This oven baked 3-ingredient mayo parmesan chicken is exactly the kind of recipe my best friend brings over when we’re all tired but still want something comforting and homemade. She made it for us last week, and my husband immediately begged me to get the recipe because the chicken was so juicy and flavorful. The magic is in the simple mixture of mayonnaise and parmesan that locks in the moisture and bakes into a creamy, golden crust. It’s a true weeknight lifesaver—no marinating, no fancy steps, just three ingredients you probably already have and a cozy casserole dish.
This chicken is lovely with simple sides that soak up the extra creamy juices from the pan. I like to serve it with buttered egg noodles or mashed potatoes and a green vegetable like roasted broccoli, steamed green beans, or a simple side salad. Garlic bread or warm dinner rolls are great for dipping into the cheesy sauce that collects in the bottom of the dish. For a lighter meal, slice the chicken and serve it over a bed of mixed greens or alongside roasted vegetables.
Oven Baked 3-Ingredient Mayo Parmesan ChickenServings: 4
Ingredients
4 boneless, skinless chicken breasts (about 2 pounds total)
1 cup mayonnaise (regular or light, not fat-free)
1 cup grated or finely shredded parmesan cheese
Directions
Preheat your oven to 375°F (190°C). Lightly grease a 9x13-inch glass casserole dish or coat it with a thin layer of cooking spray.
Pat the chicken breasts dry with paper towels and trim any excess fat. Lay the chicken in a single layer in the prepared glass casserole dish, leaving a little space between each piece so they bake evenly.
In a medium bowl, stir together the mayonnaise and parmesan cheese until well combined. The mixture should be thick, creamy, and spreadable.

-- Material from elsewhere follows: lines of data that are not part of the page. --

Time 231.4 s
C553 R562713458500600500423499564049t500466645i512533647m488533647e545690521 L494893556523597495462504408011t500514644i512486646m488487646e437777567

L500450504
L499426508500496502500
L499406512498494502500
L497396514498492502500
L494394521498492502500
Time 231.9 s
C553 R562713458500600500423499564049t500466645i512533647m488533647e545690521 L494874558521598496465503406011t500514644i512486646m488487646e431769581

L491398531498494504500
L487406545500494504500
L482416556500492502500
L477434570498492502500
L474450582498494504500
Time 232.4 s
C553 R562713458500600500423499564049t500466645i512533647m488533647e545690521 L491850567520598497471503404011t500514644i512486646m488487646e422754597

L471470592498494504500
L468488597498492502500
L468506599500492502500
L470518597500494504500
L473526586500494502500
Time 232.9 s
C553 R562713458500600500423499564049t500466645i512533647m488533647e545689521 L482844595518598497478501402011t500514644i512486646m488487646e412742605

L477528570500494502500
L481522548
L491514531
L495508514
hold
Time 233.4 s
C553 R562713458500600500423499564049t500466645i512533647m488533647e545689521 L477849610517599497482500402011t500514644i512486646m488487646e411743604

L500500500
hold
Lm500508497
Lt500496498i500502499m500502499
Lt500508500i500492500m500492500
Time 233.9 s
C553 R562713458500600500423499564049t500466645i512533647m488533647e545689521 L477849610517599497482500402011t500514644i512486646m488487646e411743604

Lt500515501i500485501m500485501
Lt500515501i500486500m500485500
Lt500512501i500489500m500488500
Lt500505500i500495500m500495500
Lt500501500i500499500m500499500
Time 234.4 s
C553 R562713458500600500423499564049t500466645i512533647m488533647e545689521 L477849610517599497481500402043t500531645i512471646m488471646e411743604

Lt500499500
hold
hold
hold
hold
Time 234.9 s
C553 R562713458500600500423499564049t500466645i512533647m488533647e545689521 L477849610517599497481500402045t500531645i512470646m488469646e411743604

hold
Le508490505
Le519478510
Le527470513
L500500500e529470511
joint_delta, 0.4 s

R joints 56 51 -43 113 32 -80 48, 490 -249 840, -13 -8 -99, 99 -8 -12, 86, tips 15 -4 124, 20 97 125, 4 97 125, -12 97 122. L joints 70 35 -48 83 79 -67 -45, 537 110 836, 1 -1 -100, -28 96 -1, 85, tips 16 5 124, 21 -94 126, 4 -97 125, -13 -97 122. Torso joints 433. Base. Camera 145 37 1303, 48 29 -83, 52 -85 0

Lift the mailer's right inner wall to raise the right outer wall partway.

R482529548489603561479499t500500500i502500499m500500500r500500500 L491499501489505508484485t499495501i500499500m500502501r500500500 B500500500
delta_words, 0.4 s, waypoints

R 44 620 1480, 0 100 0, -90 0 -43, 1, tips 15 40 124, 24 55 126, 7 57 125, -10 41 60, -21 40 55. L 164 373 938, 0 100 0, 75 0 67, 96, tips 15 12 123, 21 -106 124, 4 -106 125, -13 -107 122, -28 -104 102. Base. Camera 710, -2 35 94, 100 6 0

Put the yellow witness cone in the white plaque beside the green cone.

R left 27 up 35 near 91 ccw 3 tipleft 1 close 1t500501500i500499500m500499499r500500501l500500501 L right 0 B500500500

Spoon the mayo-parmesan mixture evenly over the tops of the chicken breasts. Use the back of the spoon to spread it so each piece is fully covered with a generous, even layer. This coating is what keeps the meat incredibly juicy and forms the golden crust.
Place the casserole dish on the middle rack of the preheated oven. Bake for 25–35 minutes, depending on the thickness of your chicken breasts, until the chicken is cooked through and the topping is bubbly and starting to turn golden brown. The internal temperature of the thickest part of the chicken should reach 165°F (74°C).
Once the chicken is cooked, turn the oven to broil on high for 1–3 minutes, watching closely, just until the top is a deeper golden brown and slightly crispy around the edges. Do not walk away during this step so it doesn’t burn.
Carefully remove the dish from the oven and let the chicken rest in the casserole dish for about 5 minutes. This helps the juices settle and keeps the meat tender when you slice into it.
Serve the chicken straight from the glass casserole dish, spooning some of the creamy, cheesy juices from the bottom of the pan over each piece. Enjoy while hot with your favorite sides.
Variations & Tips
For picky eaters, you can use half mayonnaise and half plain Greek yogurt to lighten things up a bit while still keeping the chicken moist; just know it will be a little tangier. If someone in your house isn’t a big parmesan fan, use a milder grated cheese like an Italian blend or finely shredded mozzarella mixed with a smaller amount of parmesan. You can also lightly pound the chicken breasts to an even thickness before baking so they cook more evenly and stay extra juicy. For a slightly crisper top, sprinkle a tablespoon or two of dry breadcrumbs over the mayo-parmesan layer before baking (this technically adds an extra ingredient, so only do this if you’re not strict about the 3-ingredient rule). To stretch the meal, slice the cooked chicken and serve it over pasta, rice, or on toasted rolls as warm, cheesy chicken sandwiches. Leftovers reheat well in a low oven (covered with foil) so the topping softens and the chicken doesn’t dry out.